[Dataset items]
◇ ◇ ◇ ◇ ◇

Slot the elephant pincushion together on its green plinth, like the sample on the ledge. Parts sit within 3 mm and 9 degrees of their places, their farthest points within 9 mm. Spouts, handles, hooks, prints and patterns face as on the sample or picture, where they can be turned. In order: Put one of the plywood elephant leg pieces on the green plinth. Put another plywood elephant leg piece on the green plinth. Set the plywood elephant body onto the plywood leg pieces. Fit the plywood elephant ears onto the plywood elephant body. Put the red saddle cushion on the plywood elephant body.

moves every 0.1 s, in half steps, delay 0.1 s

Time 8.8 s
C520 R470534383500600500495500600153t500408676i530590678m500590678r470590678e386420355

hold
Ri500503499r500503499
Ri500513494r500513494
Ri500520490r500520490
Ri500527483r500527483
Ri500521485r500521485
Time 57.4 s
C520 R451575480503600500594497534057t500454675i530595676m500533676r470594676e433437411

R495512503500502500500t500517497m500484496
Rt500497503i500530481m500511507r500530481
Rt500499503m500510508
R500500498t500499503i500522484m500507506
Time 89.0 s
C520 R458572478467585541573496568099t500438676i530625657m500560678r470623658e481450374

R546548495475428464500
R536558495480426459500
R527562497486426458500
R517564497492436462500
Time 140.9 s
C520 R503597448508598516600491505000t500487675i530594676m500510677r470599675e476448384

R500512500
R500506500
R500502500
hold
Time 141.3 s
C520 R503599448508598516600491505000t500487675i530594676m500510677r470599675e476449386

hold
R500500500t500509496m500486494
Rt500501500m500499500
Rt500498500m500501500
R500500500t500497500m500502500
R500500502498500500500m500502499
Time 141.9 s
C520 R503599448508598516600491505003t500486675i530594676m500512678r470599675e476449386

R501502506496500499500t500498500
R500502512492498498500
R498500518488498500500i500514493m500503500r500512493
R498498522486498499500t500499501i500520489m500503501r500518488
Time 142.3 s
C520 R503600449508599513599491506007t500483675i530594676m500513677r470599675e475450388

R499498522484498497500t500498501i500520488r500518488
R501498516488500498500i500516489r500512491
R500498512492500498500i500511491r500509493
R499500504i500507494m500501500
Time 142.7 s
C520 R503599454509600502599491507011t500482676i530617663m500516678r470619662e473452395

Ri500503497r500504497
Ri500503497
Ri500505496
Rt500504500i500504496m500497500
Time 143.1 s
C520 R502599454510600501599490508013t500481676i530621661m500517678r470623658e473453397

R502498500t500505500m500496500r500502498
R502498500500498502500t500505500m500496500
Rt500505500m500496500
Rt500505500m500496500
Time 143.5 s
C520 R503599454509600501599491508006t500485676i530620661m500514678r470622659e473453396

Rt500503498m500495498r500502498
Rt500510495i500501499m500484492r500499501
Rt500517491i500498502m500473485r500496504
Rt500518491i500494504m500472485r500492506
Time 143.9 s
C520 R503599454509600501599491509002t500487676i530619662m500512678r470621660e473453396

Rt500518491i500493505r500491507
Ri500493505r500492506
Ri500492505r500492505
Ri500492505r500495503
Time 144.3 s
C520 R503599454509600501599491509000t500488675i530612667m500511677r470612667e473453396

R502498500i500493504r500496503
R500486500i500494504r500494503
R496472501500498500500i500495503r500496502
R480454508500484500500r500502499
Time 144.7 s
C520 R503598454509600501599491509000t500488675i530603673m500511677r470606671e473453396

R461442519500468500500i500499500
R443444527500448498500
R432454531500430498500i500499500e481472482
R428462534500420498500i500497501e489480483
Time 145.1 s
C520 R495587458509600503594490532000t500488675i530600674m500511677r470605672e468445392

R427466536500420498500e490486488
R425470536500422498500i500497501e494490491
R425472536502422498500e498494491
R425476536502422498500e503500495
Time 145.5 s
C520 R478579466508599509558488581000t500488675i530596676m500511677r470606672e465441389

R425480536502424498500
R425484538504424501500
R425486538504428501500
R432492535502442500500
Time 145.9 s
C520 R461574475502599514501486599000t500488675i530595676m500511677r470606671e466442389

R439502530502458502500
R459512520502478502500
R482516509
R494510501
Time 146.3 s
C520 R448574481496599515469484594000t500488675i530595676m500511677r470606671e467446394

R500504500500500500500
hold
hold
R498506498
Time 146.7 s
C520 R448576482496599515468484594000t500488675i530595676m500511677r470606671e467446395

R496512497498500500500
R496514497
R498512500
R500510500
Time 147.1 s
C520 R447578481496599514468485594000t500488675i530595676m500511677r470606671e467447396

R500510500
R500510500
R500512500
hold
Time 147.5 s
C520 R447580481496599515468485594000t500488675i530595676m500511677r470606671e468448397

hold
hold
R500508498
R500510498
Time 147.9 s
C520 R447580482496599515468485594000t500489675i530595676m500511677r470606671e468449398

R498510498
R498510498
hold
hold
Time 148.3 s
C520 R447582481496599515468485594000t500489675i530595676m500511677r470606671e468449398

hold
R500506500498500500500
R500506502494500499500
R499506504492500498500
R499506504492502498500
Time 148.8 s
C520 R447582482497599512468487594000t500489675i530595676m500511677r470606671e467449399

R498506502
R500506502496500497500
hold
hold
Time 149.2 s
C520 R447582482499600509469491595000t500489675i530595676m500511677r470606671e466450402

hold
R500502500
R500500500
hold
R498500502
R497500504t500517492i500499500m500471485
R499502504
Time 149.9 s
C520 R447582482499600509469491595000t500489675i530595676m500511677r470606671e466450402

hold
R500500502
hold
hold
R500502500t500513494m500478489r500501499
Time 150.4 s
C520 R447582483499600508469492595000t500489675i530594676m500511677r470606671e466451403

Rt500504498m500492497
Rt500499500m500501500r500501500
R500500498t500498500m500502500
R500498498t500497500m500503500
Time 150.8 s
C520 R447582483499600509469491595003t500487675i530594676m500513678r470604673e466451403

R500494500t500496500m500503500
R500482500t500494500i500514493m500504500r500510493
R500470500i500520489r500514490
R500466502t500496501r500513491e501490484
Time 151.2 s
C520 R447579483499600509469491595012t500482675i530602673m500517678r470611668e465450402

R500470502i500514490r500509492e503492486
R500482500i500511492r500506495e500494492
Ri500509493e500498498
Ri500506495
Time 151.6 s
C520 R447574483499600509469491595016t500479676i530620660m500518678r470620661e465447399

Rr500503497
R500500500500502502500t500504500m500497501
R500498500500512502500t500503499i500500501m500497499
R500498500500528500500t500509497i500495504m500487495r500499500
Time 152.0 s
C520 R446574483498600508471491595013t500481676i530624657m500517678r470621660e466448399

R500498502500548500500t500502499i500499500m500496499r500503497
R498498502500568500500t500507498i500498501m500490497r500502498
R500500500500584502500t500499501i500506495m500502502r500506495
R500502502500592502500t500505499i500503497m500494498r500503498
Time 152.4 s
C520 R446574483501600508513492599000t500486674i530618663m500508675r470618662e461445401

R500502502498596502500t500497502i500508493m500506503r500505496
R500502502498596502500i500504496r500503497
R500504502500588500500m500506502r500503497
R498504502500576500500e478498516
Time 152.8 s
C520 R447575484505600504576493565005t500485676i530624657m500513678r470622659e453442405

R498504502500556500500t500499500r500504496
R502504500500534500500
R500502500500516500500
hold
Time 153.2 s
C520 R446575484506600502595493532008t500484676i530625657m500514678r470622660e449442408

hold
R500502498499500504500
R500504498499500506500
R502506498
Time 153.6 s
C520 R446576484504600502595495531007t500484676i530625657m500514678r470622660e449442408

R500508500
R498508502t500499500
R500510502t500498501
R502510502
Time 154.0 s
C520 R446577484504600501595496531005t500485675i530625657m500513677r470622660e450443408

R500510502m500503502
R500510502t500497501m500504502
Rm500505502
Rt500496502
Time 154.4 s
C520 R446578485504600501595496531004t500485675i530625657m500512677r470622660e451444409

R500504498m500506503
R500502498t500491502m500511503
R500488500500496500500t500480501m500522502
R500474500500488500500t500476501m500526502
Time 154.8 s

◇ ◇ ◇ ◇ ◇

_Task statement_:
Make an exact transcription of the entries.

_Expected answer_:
Slot the elephant pincushion together on its green plinth, like the sample on the ledge. Parts sit within 3 mm and 9 degrees of their places, their farthest points within 9 mm. Spouts, handles, hooks, prints and patterns face as on the sample or picture, where they can be turned. In order: Put one of the plywood elephant leg pieces on the green plinth. Put another plywood elephant leg piece on the green plinth. Set the plywood elephant body onto the plywood leg pieces. Fit the plywood elephant ears onto the plywood elephant body. Put the red saddle cushion on the plywood elephant body.

moves every 0.1 s, in half steps, delay 0.1 s

Time 8.8 s
C520 R470534383500600500495500600153t500408676i530590678m500590678r470590678e386420355

hold
Ri500503499r500503499
Ri500513494r500513494
Ri500520490r500520490
Ri500527483r500527483
Ri500521485r500521485
Time 57.4 s
C520 R451575480503600500594497534057t500454675i530595676m500533676r470594676e433437411

R495512503500502500500t500517497m500484496
Rt500497503i500530481m500511507r500530481
Rt500499503m500510508
R500500498t500499503i500522484m500507506
Time 89.0 s
C520 R458572478467585541573496568099t500438676i530625657m500560678r470623658e481450374

R546548495475428464500
R536558495480426459500
R527562497486426458500
R517564497492436462500
Time 140.9 s
C520 R503597448508598516600491505000t500487675i530594676m500510677r470599675e476448384

R500512500
R500506500
R500502500
hold
Time 141.3 s
C520 R503599448508598516600491505000t500487675i530594676m500510677r470599675e476449386

hold
R500500500t500509496m500486494
Rt500501500m500499500
Rt500498500m500501500
R500500500t500497500m500502500
R500500502498500500500m500502499
Time 141.9 s
C520 R503599448508598516600491505003t500486675i530594676m500512678r470599675e476449386

R501502506496500499500t500498500
R500502512492498498500
R498500518488498500500i500514493m500503500r500512493
R498498522486498499500t500499501i500520489m500503501r500518488
Time 142.3 s
C520 R503600449508599513599491506007t500483675i530594676m500513677r470599675e475450388

R499498522484498497500t500498501i500520488r500518488
R501498516488500498500i500516489r500512491
R500498512492500498500i500511491r500509493
R499500504i500507494m500501500
Time 142.7 s
C520 R503599454509600502599491507011t500482676i530617663m500516678r470619662e473452395

Ri500503497r500504497
Ri500503497
Ri500505496
Rt500504500i500504496m500497500
Time 143.1 s
C520 R502599454510600501599490508013t500481676i530621661m500517678r470623658e473453397

R502498500t500505500m500496500r500502498
R502498500500498502500t500505500m500496500
Rt500505500m500496500
Rt500505500m500496500
Time 143.5 s
C520 R503599454509600501599491508006t500485676i530620661m500514678r470622659e473453396

Rt500503498m500495498r500502498
Rt500510495i500501499m500484492r500499501
Rt500517491i500498502m500473485r500496504
Rt500518491i500494504m500472485r500492506
Time 143.9 s
C520 R503599454509600501599491509002t500487676i530619662m500512678r470621660e473453396

Rt500518491i500493505r500491507
Ri500493505r500492506
Ri500492505r500492505
Ri500492505r500495503
Time 144.3 s
C520 R503599454509600501599491509000t500488675i530612667m500511677r470612667e473453396

R502498500i500493504r500496503
R500486500i500494504r500494503
R496472501500498500500i500495503r500496502
R480454508500484500500r500502499
Time 144.7 s
C520 R503598454509600501599491509000t500488675i530603673m500511677r470606671e473453396

R461442519500468500500i500499500
R443444527500448498500
R432454531500430498500i500499500e481472482
R428462534500420498500i500497501e489480483
Time 145.1 s
C520 R495587458509600503594490532000t500488675i530600674m500511677r470605672e468445392

R427466536500420498500e490486488
R425470536500422498500i500497501e494490491
R425472536502422498500e498494491
R425476536502422498500e503500495
Time 145.5 s
C520 R478579466508599509558488581000t500488675i530596676m500511677r470606672e465441389

R425480536502424498500
R425484538504424501500
R425486538504428501500
R432492535502442500500
Time 145.9 s
C520 R461574475502599514501486599000t500488675i530595676m500511677r470606671e466442389

R439502530502458502500
R459512520502478502500
R482516509
R494510501
Time 146.3 s
C520 R448574481496599515469484594000t500488675i530595676m500511677r470606671e467446394

R500504500500500500500
hold
hold
R498506498
Time 146.7 s
C520 R448576482496599515468484594000t500488675i530595676m500511677r470606671e467446395

R496512497498500500500
R496514497
R498512500
R500510500
Time 147.1 s
C520 R447578481496599514468485594000t500488675i530595676m500511677r470606671e467447396

R500510500
R500510500
R500512500
hold
Time 147.5 s
C520 R447580481496599515468485594000t500488675i530595676m500511677r470606671e468448397

hold
hold
R500508498
R500510498
Time 147.9 s
C520 R447580482496599515468485594000t500489675i530595676m500511677r470606671e468449398

R498510498
R498510498
hold
hold
Time 148.3 s
C520 R447582481496599515468485594000t500489675i530595676m500511677r470606671e468449398

hold
R500506500498500500500
R500506502494500499500
R499506504492500498500
R499506504492502498500
Time 148.8 s
C520 R447582482497599512468487594000t500489675i530595676m500511677r470606671e467449399

R498506502
R500506502496500497500
hold
hold
Time 149.2 s
C520 R447582482499600509469491595000t500489675i530595676m500511677r470606671e466450402

hold
R500502500
R500500500
hold
R498500502
R497500504t500517492i500499500m500471485
R499502504
Time 149.9 s
C520 R447582482499600509469491595000t500489675i530595676m500511677r470606671e466450402

hold
R500500502
hold
hold
R500502500t500513494m500478489r500501499
Time 150.4 s
C520 R447582483499600508469492595000t500489675i530594676m500511677r470606671e466451403

Rt500504498m500492497
Rt500499500m500501500r500501500
R500500498t500498500m500502500
R500498498t500497500m500503500
Time 150.8 s
C520 R447582483499600509469491595003t500487675i530594676m500513678r470604673e466451403

R500494500t500496500m500503500
R500482500t500494500i500514493m500504500r500510493
R500470500i500520489r500514490
R500466502t500496501r500513491e501490484
Time 151.2 s
C520 R447579483499600509469491595012t500482675i530602673m500517678r470611668e465450402

R500470502i500514490r500509492e503492486
R500482500i500511492r500506495e500494492
Ri500509493e500498498
Ri500506495
Time 151.6 s
C520 R447574483499600509469491595016t500479676i530620660m500518678r470620661e465447399

Rr500503497
R500500500500502502500t500504500m500497501
R500498500500512502500t500503499i500500501m500497499
R500498500500528500500t500509497i500495504m500487495r500499500
Time 152.0 s
C520 R446574483498600508471491595013t500481676i530624657m500517678r470621660e466448399

R500498502500548500500t500502499i500499500m500496499r500503497
R498498502500568500500t500507498i500498501m500490497r500502498
R500500500500584502500t500499501i500506495m500502502r500506495
R500502502500592502500t500505499i500503497m500494498r500503498
Time 152.4 s
C520 R446574483501600508513492599000t500486674i530618663m500508675r470618662e461445401

R500502502498596502500t500497502i500508493m500506503r500505496
R500502502498596502500i500504496r500503497
R500504502500588500500m500506502r500503497
R498504502500576500500e478498516
Time 152.8 s
C520 R447575484505600504576493565005t500485676i530624657m500513678r470622659e453442405

R498504502500556500500t500499500r500504496
R502504500500534500500
R500502500500516500500
hold
Time 153.2 s
C520 R446575484506600502595493532008t500484676i530625657m500514678r470622660e449442408

hold
R500502498499500504500
R500504498499500506500
R502506498
Time 153.6 s
C520 R446576484504600502595495531007t500484676i530625657m500514678r470622660e449442408

R500508500
R498508502t500499500
R500510502t500498501
R502510502
Time 154.0 s
C520 R446577484504600501595496531005t500485675i530625657m500513677r470622660e450443408

R500510502m500503502
R500510502t500497501m500504502
Rm500505502
Rt500496502
Time 154.4 s
C520 R446578485504600501595496531004t500485675i530625657m500512677r470622660e451444409

R500504498m500506503
R500502498t500491502m500511503
R500488500500496500500t500480501m500522502
R500474500500488500500t500476501m500526502
Time 154.8 s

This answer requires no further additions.